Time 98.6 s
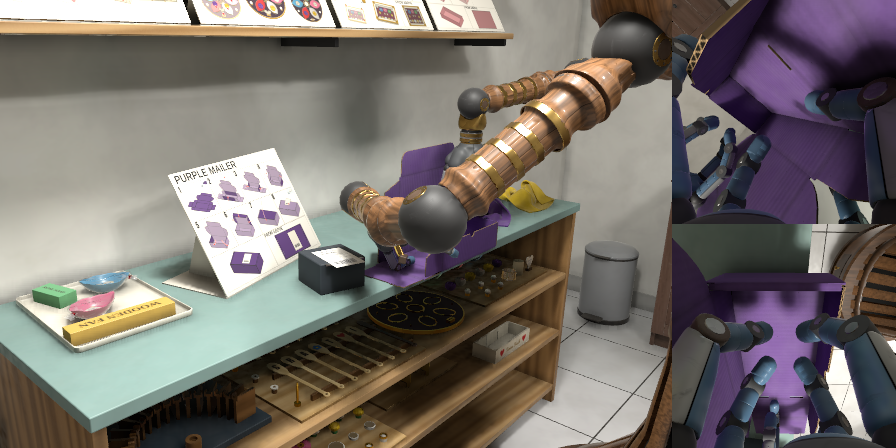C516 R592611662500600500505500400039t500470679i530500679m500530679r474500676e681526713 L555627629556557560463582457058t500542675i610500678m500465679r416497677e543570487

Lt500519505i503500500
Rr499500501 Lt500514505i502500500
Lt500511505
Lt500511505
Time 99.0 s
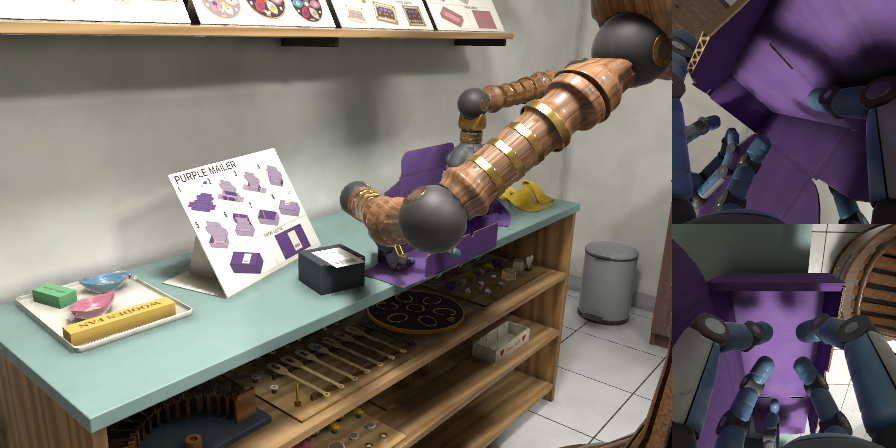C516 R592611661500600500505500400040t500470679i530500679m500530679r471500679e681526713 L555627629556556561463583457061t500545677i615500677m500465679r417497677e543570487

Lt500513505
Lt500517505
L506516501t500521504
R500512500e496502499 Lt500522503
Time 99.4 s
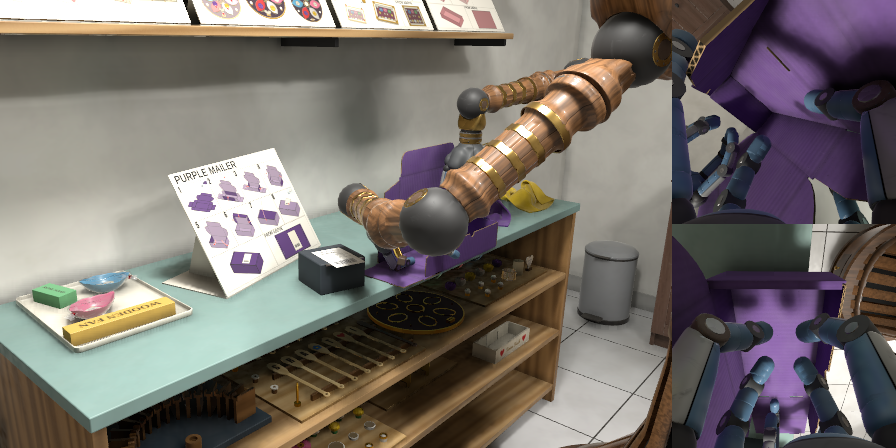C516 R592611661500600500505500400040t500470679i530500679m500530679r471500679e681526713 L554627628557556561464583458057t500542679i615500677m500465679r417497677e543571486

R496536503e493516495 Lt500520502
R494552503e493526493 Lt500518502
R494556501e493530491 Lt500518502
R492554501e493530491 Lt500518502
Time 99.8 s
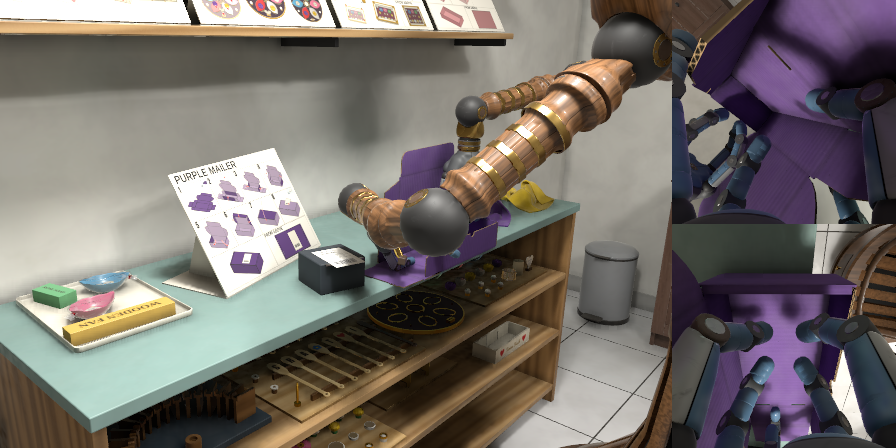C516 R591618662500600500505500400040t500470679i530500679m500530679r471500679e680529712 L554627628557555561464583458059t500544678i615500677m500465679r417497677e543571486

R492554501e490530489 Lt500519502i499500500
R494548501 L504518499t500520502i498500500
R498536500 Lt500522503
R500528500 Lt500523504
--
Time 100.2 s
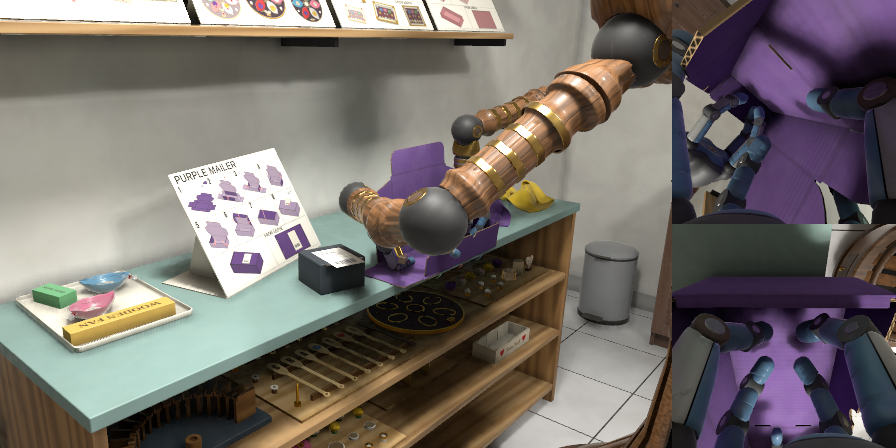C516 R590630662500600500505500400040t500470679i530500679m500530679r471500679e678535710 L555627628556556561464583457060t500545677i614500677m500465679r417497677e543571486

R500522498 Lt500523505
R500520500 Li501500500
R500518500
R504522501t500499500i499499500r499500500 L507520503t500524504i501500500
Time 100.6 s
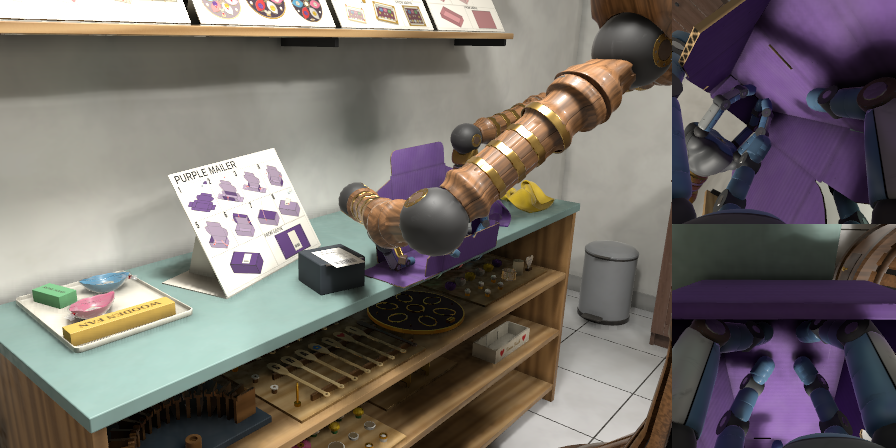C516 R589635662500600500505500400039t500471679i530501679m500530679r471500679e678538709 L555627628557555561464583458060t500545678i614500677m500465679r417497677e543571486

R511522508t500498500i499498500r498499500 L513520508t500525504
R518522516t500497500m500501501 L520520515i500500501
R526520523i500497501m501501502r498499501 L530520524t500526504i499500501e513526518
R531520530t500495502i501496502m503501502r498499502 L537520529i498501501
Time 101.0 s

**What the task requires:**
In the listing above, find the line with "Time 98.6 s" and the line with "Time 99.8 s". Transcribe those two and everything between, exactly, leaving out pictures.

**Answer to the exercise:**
Time 98.6 s
C516 R592611662500600500505500400039t500470679i530500679m500530679r474500676e681526713 L555627629556557560463582457058t500542675i610500678m500465679r416497677e543570487

Lt500519505i503500500
Rr499500501 Lt500514505i502500500
Lt500511505
Lt500511505
Time 99.0 s
C516 R592611661500600500505500400040t500470679i530500679m500530679r471500679e681526713 L555627629556556561463583457061t500545677i615500677m500465679r417497677e543570487

Lt500513505
Lt500517505
L506516501t500521504
R500512500e496502499 Lt500522503
Time 99.4 s
C516 R592611661500600500505500400040t500470679i530500679m500530679r471500679e681526713 L554627628557556561464583458057t500542679i615500677m500465679r417497677e543571486

R496536503e493516495 Lt500520502
R494552503e493526493 Lt500518502
R494556501e493530491 Lt500518502
R492554501e493530491 Lt500518502
Time 99.8 s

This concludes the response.